Table 1 describes the parameters of Macroobjects’ Cores (which are Fermionic Compact Stars in WUM) in the present Epoch made up of different DM fermions: self-annihilating DMF1, DMF2, DMF3 and DIONs. The calculated parameters of the shells show that [13]:

• Nuclei made of DMF1 and/or DMF2 compose Cores of stars in extrasolar systems;

• Shells of DMF3 around Nuclei made of DMF1 and/or DMF2 make up Cores of galaxies;

• Nuclei made of DMF1 and/or DMF2 surrounded by shells of DMF3 and DMF4 compose Cores of superclusters.

The following facts support the existence of Cores in Macroobjects:

• Fossat, et al. obtained that solar core rotates 3.8 ± 0.1 faster than the radiative envelope [78];

• By analyzing the minute changes for earthquake doublets, Zhang, et al. concluded that the Earth’s inner core is rotating faster than its surface by about 0.3 - 0.5 degrees per year [79];

• T. Guillot, et al. found that the deep interior of Jupiter rotates nearly as a rigid body, with differential rotation decreasing by at least an order of magnitude compared to atmosphere [80].

K. Mehrgan, et al. observed a supergiant elliptical galaxy Holmberg 15 A about 700 million light-years from Earth. They found an extreme core with a mass of 4 × 10¹⁰ solar masses at the center of Holm 15A [81]. The calculated maximum mass of galaxy Core of 6 × 10¹⁰ solar masses (see Table 1) is in good agreement with the experimentally found value [81].

The analysis of the Sun’s heat for planets in the Solar system yields the effective temperature of all planets that is much lower than their actual temperatures. According to WUM, the internal heating of all gravitationally-rounded objects of the Solar system is due to DMPs self-annihilation in their cores made up of DMF1 (1.3 TeV). The amount of energy produced due to this process is sufficiently high to heat up the objects.

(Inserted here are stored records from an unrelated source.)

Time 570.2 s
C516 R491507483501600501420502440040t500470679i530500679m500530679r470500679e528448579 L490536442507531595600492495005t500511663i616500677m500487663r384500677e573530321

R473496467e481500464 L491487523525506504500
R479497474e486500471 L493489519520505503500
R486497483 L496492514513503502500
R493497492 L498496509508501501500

New DMF1 freely penetrate through the entire objects’ envelope, get absorbed into the cores, and continuously support DMF1 self-annihilation. Objects’ cores are essentially Dark Matter Reactors fueled by DMF1 [11].

All chemical elements, compositions, substances, rocks, etc. are produced by MOs themselves as the result of DMPs self-annihilation. The diversity of all gravitationally-rounded objects of the Solar system is explained by the differences in their cores (mass, size, composition). The DM Reactors inside of them (including Earth) are very efficient to provide enough energy for all geological processes on planets and moons like volcanos, quakes, mountains’ formation through tectonic forces or volcanism, tectonic plates’ movements, etc. All gravitationally-rounded objects in hydrostatic equilibrium, down to Mimas in the Solar system, prove the validity of WUM [11].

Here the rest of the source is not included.